Il taglio che libera psicologia, chimica e Via marziale praticando l’Ai‑Jutsu
C’è un momento, nel Dōjō, in cui il silenzio cambia consistenza. Ō Sensei pronuncia il tuo nome, la katana è già tra le mani, gli altri allievi si fermano e ti osservano. Un comando semplice – “esegui il passaggio” – eppure qualcosa dentro si incrina. La mente, limpida fino a un attimo prima, si riempie di nebbia. Il corpo, che conosce il gesto, sembra dimenticarlo. Il respiro si ferma. È come essere un animale notturno sorpreso dai fari: la luce non illumina, acceca. Il mondo si restringe a un unico punto troppo intenso, troppo vicino.
Non è incapacità. Non è mancanza di tecnica. È l’emotività che prende il sopravvento, come un’onda che arriva all’improvviso e travolge ogni appiglio.
La psicologia descrive bene questo passaggio sottile: ognuno di noi ha un livello di attivazione emotiva che lo sostiene, un po’ di tensione che rende vigili, presenti, pronti. Ma basta pochissimo – uno sguardo addosso, un’aspettativa percepita, il timore di sbagliare – e quella stessa energia si trasforma in qualcosa di troppo. È il momento in cui l’emozione supera la soglia e smette di aiutarci. (1 – curva dell’attivazione emotiva).
Anche la fisiologia racconta questo momento: quando l’emozione supera il limite, il corpo interpreta la situazione come una minaccia. L’amigdala si accende, adrenalina e noradrenalina entrano in circolo, il respiro si accorcia, la precisione svanisce. Se lo stato dura, arriva anche il cortisolo, che blocca la memoria di lavoro. (2 – chimica dello stress)
A questo si aggiunge l’effetto riflettore: la sensazione che tutti ti stiano osservando, che ogni errore sia enorme. In realtà stanno solo guardando la pratica, ma dentro quel faro diventa accecante.
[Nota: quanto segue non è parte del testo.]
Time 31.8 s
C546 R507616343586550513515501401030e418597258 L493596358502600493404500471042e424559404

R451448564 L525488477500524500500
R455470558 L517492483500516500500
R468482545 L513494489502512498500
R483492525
Secondo l’Analisi Transazionale, in quei momenti non risponde l’allievo competente, ma altre parti interiori: il Genitore Critico che giudica, il Bambino Spaventato che teme. L’Adulto – la parte lucida – viene schiacciato. (3 – Analisi Transazionale)
Il taglio diventa simbolico: tagliare l’eccesso emotivo, tagliare il rumore interno, tagliare ciò che soffoca le tue qualità. Non per reprimere l’emozione, ma per attraversarla. Perché la disciplina non elimina la paura: la rende trasparente. La trasforma da muro che schiaccia a onda che puoi cavalcare.
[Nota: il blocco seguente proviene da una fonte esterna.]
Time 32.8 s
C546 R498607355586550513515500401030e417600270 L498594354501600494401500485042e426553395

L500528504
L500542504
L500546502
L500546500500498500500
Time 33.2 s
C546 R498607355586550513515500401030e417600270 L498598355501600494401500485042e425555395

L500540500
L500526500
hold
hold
La psicologia e l’Ai-Jutsu, pur parlando lingue diverse, raccontano lo stesso viaggio: riconoscere ciò che accade dentro, restare presenti, lasciare emergere ciò che siamo davvero. La psicologia ti invita a osservare chi sta rispondendo dentro di te; la chimica ti mostra quali ormoni stanno guidando quella risposta; l’Ai-Jutsu ti invita a respirare, a centrarti, a tagliare ciò che non serve. Tre strade che portano alla stessa direzione: trasformare la luce che acceca in una luce che illumina.
Ed è proprio qui che l’Ai‑Jutsu rivela uno dei suoi doni più preziosi: la capacità di trasformare questi stati emotivi, non con la teoria, ma con la pratica costante. Ogni volta che ci mettiamo sul tatami, impariamo a riconoscere l’onda emotiva prima che ci travolga, a respirare dentro la tensione, a lasciare che il corpo ritrovi il suo ritmo naturale. La ripetizione dei kata, la presenza di Ō Sensei, il silenzio del Dōjō diventano strumenti che rieducano il sistema nervoso, calmano l’amigdala, riducono l’adrenalina, riaccendono la parte lucida di noi.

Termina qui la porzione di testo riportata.